WH:  We contact Subway and tell them that unless they give us $5 million, the pictures will be sent to Quiznos headquarters.  I'm sure they'll know what to do with it.  It has to be a reasonable amount.  Five million is enough for us and it's not enough that Subway will fight over it.  They'll pay.  You know they will.  And if either of us disappears or if we don't hear back, we automatically release the photos to Quiznos and all the news outlets.

WT: Oh.  But how do you know he got work done?

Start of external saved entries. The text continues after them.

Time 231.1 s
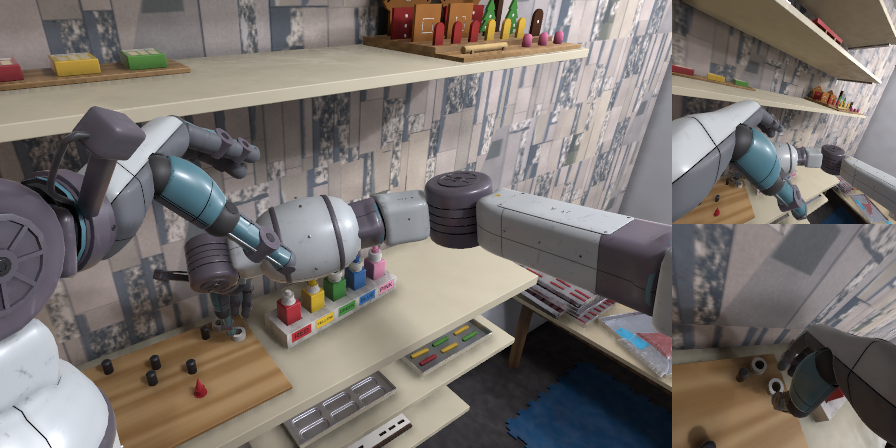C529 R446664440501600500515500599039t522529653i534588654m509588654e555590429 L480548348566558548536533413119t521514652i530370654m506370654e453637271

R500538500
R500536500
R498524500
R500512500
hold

WH:  These are the facts.  First, everyone who comes on TV to tell how they lost weight, they always have a body shot.  Females always have a bikini and males always have boxers.  But not Jared . . . he always dresses like Charlie Sheen's brother in "Two and a Half Men." You never see him naked.  Number two, when they show him training for a marathon, it looks like it's the first time he's ever been running in his life. 

WT:  Okay.

WH: We have to do it on Halloween so nobody will even notice that we're wearing masks.  It still looks normal.

WT:  But where will we get a van?

WH:  You can't get it from Budget.  You can get it from a lumber yard or from some dealership with no security camera in West Virginia or Pennsylvania.  Cash only.  And in Hollywood, since terrorists always use black vans and pedophiles always use white vans, I guess we'll have to get a grey van. 

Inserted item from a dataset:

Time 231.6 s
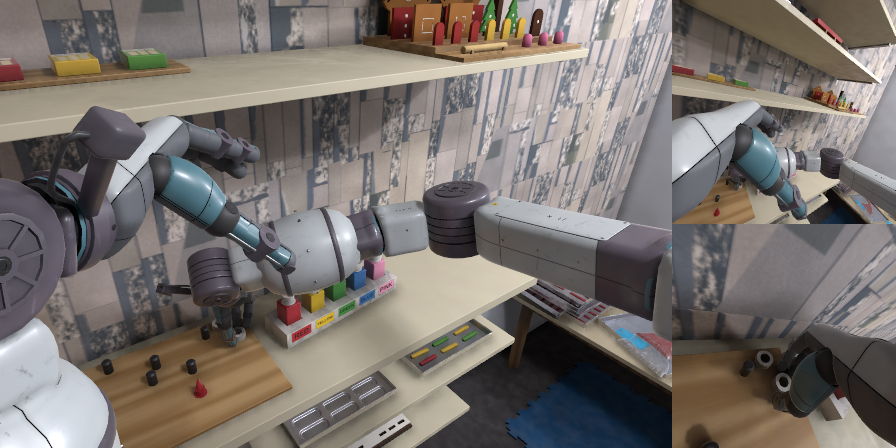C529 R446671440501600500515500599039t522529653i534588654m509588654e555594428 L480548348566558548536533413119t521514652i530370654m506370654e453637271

WT:  Well, how do we know where he is running?

WH:  You're going to have to do your homework.  And since he's an ego maniac, when you call him over, "Oh my gosh! It's Jared from Subway!" he won't even think anything is weird.   Technically, he's not going to remember.  Then before he even  knows what happened, he's going to wake up in the grass somewhere, with the last memory of some people in masks on Halloween.

WT:  Oh.

WT:  And if we ever do get caught, our lawyer is going to ask him, "Did they drug you?" and he's going to say yes.  That's when the lawyer is going to say, "So you admit, you were under the influence of drugs.  Then how do you know what you remember?"  I know. I watch Law & Order.
It does make sense.  And I really could use $5 million dollars.  But I don't want to be the one stuck driving the van. 

Happy Halloween, Jared!



*Note: No Subway spokespeople were harmed in the writing of this story.